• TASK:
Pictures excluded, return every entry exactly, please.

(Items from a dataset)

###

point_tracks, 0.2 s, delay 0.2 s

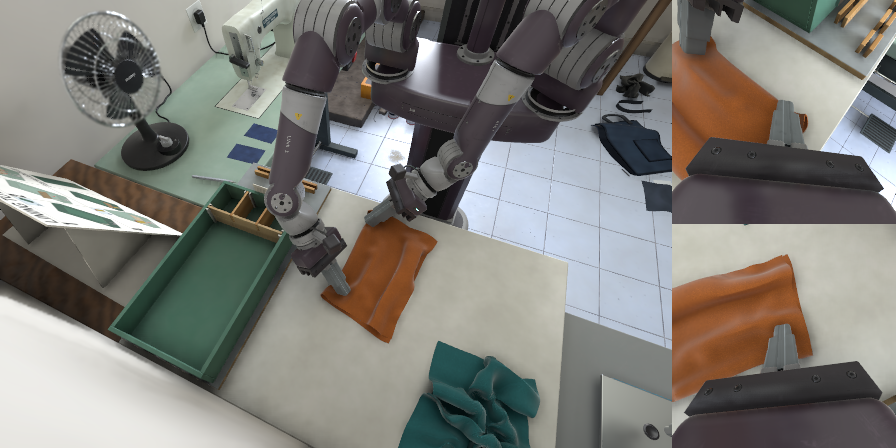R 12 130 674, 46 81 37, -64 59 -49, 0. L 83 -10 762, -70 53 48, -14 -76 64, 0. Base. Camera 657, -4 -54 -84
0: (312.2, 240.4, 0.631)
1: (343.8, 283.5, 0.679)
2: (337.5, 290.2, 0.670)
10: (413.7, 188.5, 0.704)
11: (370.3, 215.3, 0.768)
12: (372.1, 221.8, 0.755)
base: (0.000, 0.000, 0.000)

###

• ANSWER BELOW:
point_tracks, 0.2 s, delay 0.2 s

R 12 130 674, 46 81 37, -64 59 -49, 0. L 83 -10 762, -70 53 48, -14 -76 64, 0. Base. Camera 657, -4 -54 -84
0: (312.2, 240.4, 0.631)
1: (343.8, 283.5, 0.679)
2: (337.5, 290.2, 0.670)
10: (413.7, 188.5, 0.704)
11: (370.3, 215.3, 0.768)
12: (372.1, 221.8, 0.755)
base: (0.000, 0.000, 0.000)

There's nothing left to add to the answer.